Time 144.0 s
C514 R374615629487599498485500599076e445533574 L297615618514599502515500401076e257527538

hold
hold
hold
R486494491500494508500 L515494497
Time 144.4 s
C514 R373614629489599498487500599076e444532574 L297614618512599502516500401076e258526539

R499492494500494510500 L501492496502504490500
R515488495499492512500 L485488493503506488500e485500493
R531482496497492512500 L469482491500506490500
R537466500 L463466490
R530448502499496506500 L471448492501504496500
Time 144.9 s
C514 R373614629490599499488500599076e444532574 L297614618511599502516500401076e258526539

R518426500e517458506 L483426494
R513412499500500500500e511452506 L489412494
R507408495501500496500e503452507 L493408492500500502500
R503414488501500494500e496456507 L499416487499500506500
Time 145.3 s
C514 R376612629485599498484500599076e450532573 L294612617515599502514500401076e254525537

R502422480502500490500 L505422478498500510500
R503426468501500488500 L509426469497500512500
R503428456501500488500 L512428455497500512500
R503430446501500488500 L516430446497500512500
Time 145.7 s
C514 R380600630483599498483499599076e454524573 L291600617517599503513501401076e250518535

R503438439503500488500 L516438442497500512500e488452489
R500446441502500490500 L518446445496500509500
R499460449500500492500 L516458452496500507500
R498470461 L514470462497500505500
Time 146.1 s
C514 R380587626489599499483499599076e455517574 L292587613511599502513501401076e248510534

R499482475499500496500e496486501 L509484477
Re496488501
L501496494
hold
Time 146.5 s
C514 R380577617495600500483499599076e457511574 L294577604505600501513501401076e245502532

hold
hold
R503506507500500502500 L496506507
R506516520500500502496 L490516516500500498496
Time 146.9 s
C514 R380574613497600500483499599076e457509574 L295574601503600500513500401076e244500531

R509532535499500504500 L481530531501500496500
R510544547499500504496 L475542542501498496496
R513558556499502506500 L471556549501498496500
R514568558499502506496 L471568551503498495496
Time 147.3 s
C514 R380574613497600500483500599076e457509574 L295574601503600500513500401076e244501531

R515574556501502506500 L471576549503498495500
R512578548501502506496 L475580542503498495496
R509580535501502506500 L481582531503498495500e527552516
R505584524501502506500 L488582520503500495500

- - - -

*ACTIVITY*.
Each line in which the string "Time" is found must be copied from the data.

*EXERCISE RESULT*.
Time 144.0 s
Time 144.4 s
Time 144.9 s
Time 145.3 s
Time 145.7 s
Time 146.1 s
Time 146.5 s
Time 146.9 s
Time 147.3 s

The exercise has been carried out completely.